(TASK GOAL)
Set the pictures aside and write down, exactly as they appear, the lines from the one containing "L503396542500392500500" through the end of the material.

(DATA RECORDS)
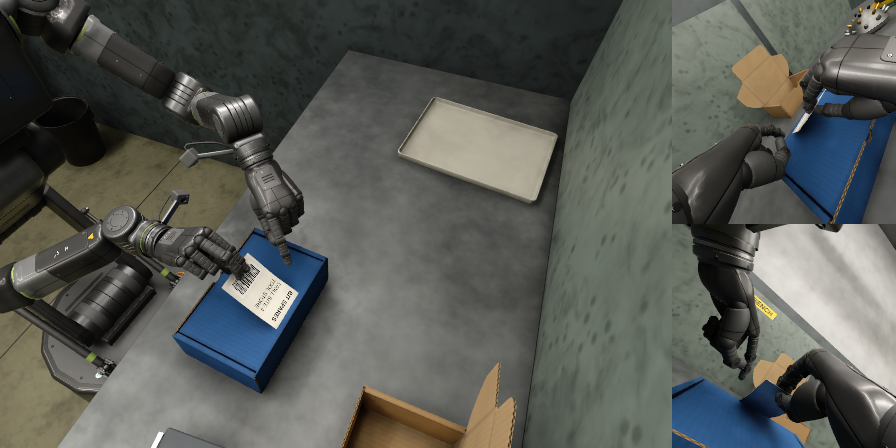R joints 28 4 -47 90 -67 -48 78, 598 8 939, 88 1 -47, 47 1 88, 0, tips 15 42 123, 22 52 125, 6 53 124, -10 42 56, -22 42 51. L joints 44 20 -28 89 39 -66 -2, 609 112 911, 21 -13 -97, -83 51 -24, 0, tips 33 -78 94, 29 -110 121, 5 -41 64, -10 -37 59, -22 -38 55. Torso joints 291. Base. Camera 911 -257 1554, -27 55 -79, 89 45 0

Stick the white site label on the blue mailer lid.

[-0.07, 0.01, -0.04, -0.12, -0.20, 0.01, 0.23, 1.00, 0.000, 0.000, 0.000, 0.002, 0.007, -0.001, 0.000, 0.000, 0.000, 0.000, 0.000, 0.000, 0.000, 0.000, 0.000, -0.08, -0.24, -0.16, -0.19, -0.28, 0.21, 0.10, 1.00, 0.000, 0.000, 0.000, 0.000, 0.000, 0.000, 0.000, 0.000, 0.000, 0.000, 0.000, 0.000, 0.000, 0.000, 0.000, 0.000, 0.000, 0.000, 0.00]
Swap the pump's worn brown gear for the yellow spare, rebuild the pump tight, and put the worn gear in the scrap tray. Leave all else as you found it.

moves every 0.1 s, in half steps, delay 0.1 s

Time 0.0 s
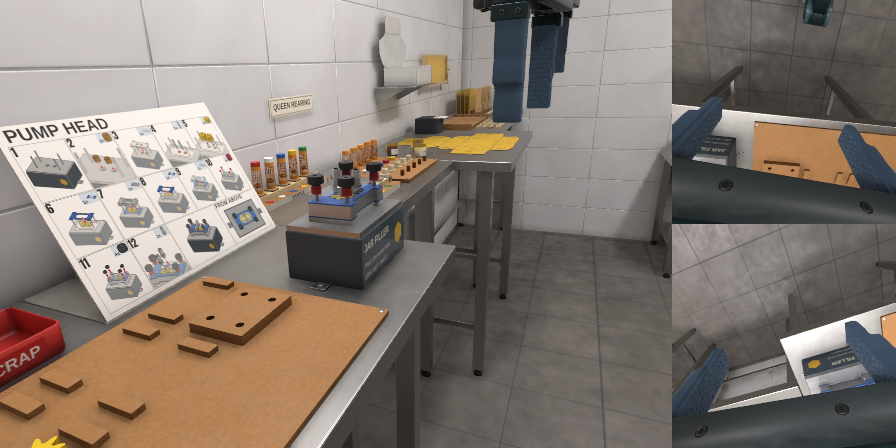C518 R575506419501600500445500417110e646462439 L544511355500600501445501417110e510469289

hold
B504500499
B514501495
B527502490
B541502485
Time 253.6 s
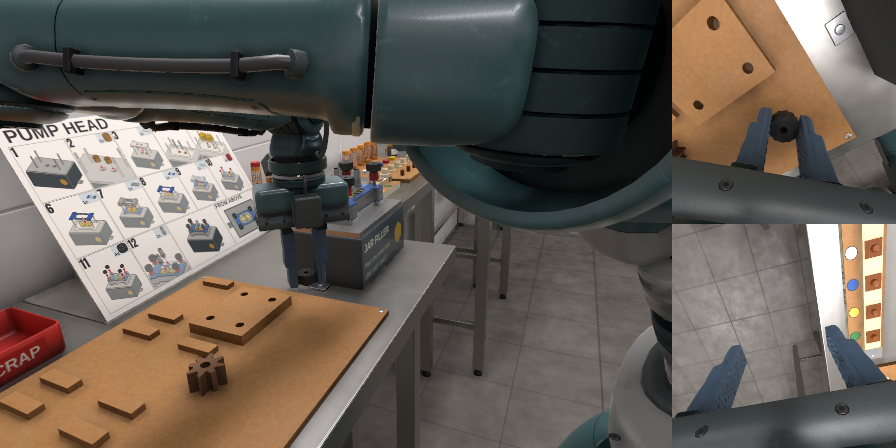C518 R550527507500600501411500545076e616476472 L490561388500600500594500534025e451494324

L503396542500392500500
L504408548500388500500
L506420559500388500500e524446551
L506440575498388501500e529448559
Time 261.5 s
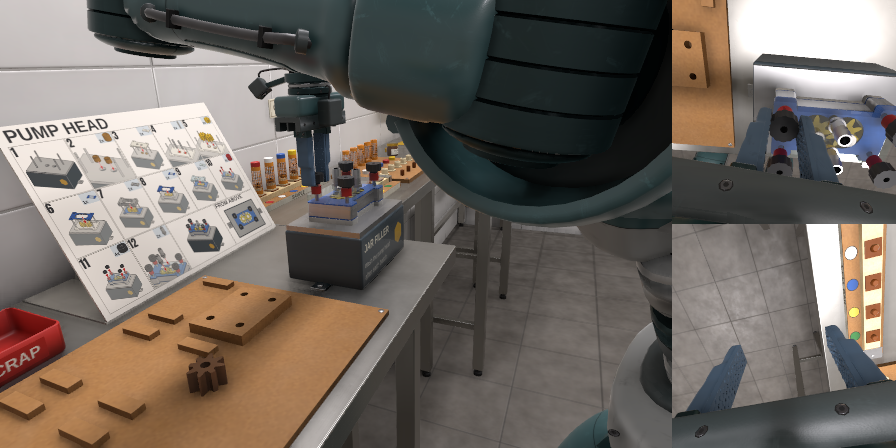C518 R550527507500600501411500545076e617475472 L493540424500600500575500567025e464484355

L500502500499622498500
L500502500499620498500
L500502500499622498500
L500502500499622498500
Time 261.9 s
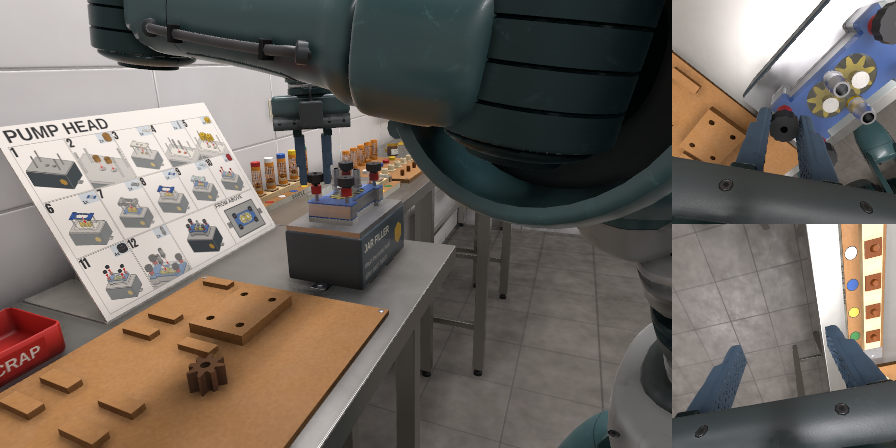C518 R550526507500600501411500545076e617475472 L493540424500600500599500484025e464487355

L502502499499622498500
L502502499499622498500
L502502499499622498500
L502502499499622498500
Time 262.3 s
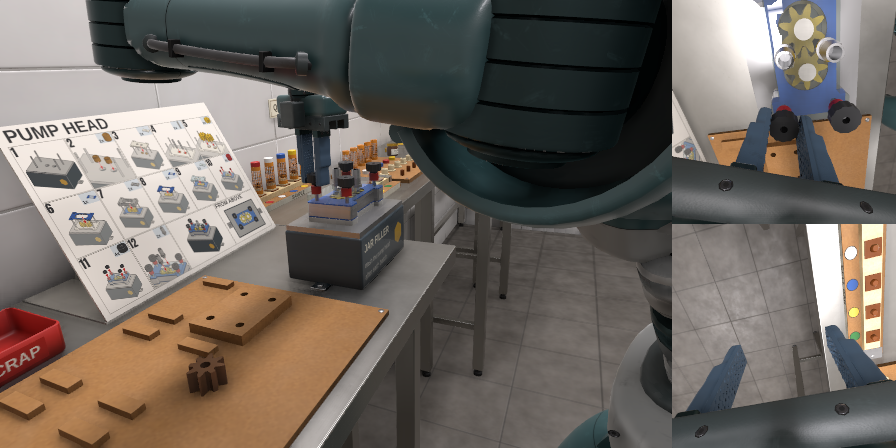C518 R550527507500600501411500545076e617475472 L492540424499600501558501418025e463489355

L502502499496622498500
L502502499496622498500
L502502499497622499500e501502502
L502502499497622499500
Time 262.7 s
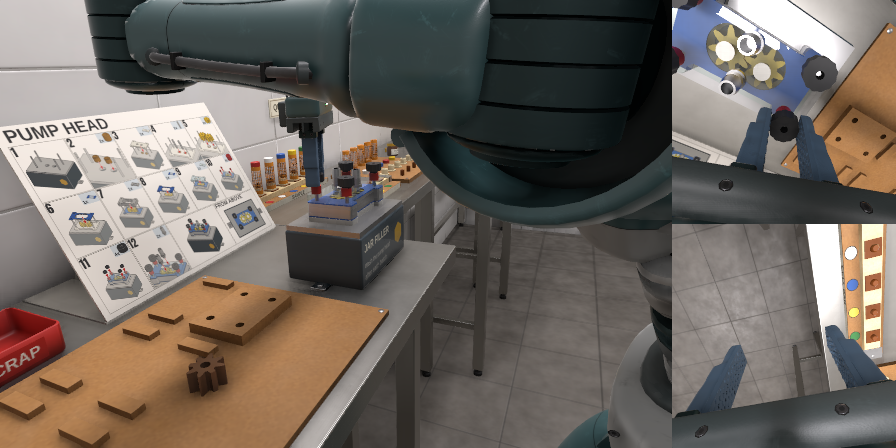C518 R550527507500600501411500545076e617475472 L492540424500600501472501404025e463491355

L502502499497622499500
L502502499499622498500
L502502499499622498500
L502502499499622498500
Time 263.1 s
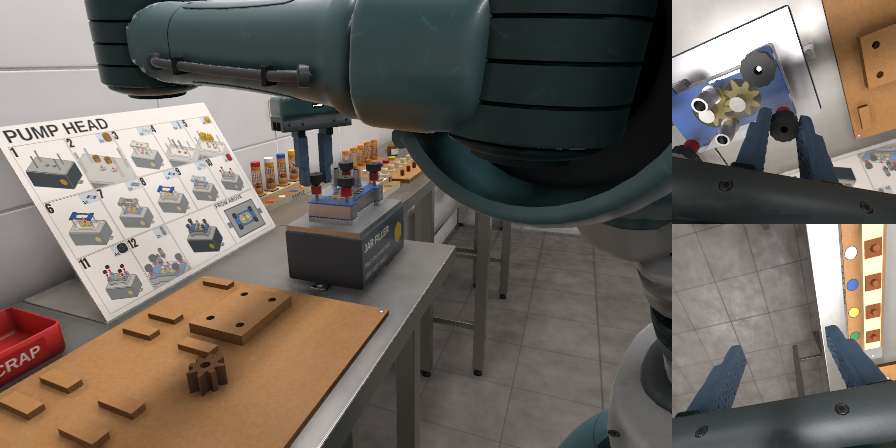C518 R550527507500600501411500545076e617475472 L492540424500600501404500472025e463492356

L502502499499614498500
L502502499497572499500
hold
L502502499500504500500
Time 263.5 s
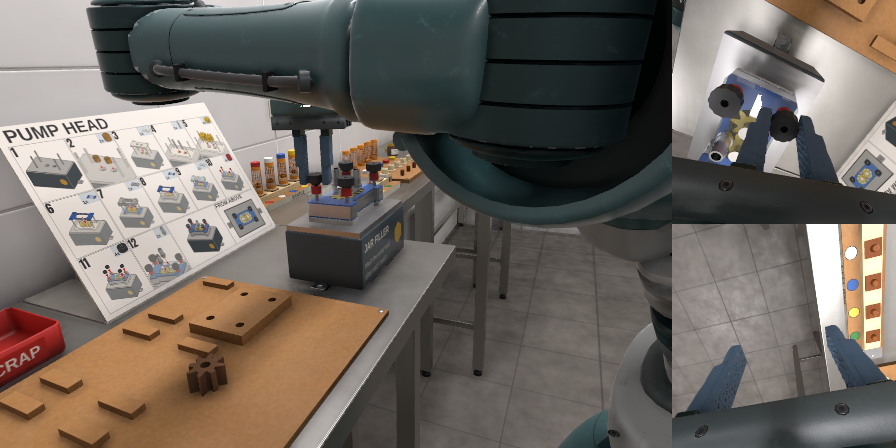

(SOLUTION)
L503396542500392500500
L504408548500388500500
L506420559500388500500e524446551
L506440575498388501500e529448559
Time 261.5 s
C518 R550527507500600501411500545076e617475472 L493540424500600500575500567025e464484355

L500502500499622498500
L500502500499620498500
L500502500499622498500
L500502500499622498500
Time 261.9 s
C518 R550526507500600501411500545076e617475472 L493540424500600500599500484025e464487355

L502502499499622498500
L502502499499622498500
L502502499499622498500
L502502499499622498500
Time 262.3 s
C518 R550527507500600501411500545076e617475472 L492540424499600501558501418025e463489355

L502502499496622498500
L502502499496622498500
L502502499497622499500e501502502
L502502499497622499500
Time 262.7 s
C518 R550527507500600501411500545076e617475472 L492540424500600501472501404025e463491355

L502502499497622499500
L502502499499622498500
L502502499499622498500
L502502499499622498500
Time 263.1 s
C518 R550527507500600501411500545076e617475472 L492540424500600501404500472025e463492356

L502502499499614498500
L502502499497572499500
hold
L502502499500504500500
Time 263.5 s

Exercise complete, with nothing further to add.